If the proteins in the endoplasmic reticulum cannot fold properly, they clump and build up inside the endoplasmic reticulum, and this induces the ERAD or Endoplasmic Reticulum-Associated Protein Degradation response.  The players in the ERAD response are shown below.  As you can see, this response is rather complicated, but if it fails to properly clear the morass of unfolded proteins in the endoplasmic reticulum, then the cell will undergo programmed cell death.

ERAD Response

However, this research team did not stop there.  When they treated the cultured beta cells made from cells taken from Wolfram syndrome patients with a chemical called 4-phenyl butyric acid, the stress on the cells was relieved and the cells survived.  This experiment shows that relieving this unfolded protein stress is a potential target for clinical intervention.

“These cells represent an important mechanism that causes beta-cell failure in diabetes.  This human iPS cell model represents a significant step forward in enabling the study of this debilitating disease and the development of new treatments,” said Dieter Egli, the principal investigator of the study, and senior research fellow at the New York Stem Cell Foundation.
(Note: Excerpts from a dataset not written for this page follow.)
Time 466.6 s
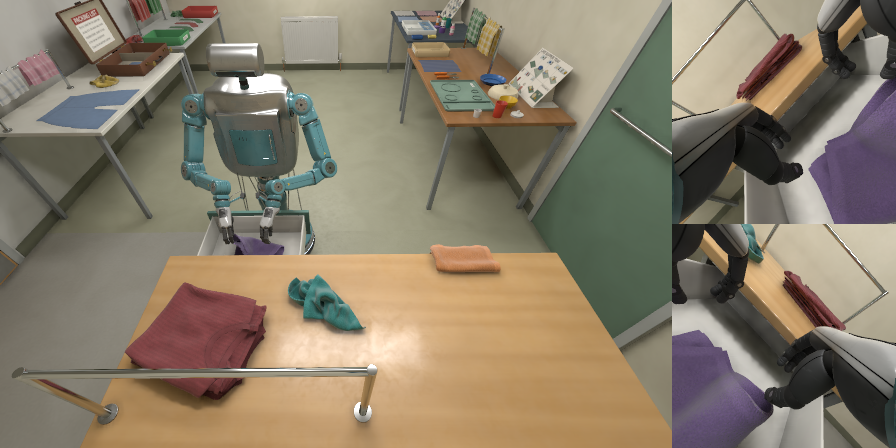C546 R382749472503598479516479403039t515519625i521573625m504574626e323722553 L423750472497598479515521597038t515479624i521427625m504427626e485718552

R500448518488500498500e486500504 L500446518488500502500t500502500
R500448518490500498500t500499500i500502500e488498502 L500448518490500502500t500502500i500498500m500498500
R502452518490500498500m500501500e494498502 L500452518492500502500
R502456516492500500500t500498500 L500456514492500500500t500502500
Because all forms of diabetes mellitus ultimately result from an inability of the pancreatic beta cells to provide sufficient quantities of insulin in response to a rise in blood sugar concentrations, this Wolfram patient stem cell model enables an analysis of a more specific pathway that leads to beta-cell failure in more prevalent forms of diabetes.  Furthermore, this strategy enables the testing of strategies to restore beta-cell function that may be applicable to all types of diabetes.

Susan L. Solomon of the New York Stem Cell Foundation, said, “Using stem cell technology, we were able to study a devastating condition to better understand what causes the diabetes syndromes as well as discover possible new drug targets.”

Rudolph L. Leibel, a professor of diabetes research and co-author of this study, said, “This report highlights again the utility of close examination of rare disorders as a path to elucidating more common ones.  Our ability to create functional insulin-producing cells using stem cell techniques on skin cells from patients with Wolfram’s syndrome has helped to uncover the role of ER stress in the pathogenesis of diabetes.  The use of drugs that reduce such stress may prove useful in the prevention and treatment of diabetes.”

The ERAD response seems to play a role in the survival of insulin-producing beta cells in both type 1 and type 2 diabetes.  The ERAD response opposes the stress of the immune assault in type 1 diabetes and the metabolic stress of high blood glucose levels in both types of diabetes.  When the ERAD response fails, cell death ensues and this reduces the number of insulin-producing cells.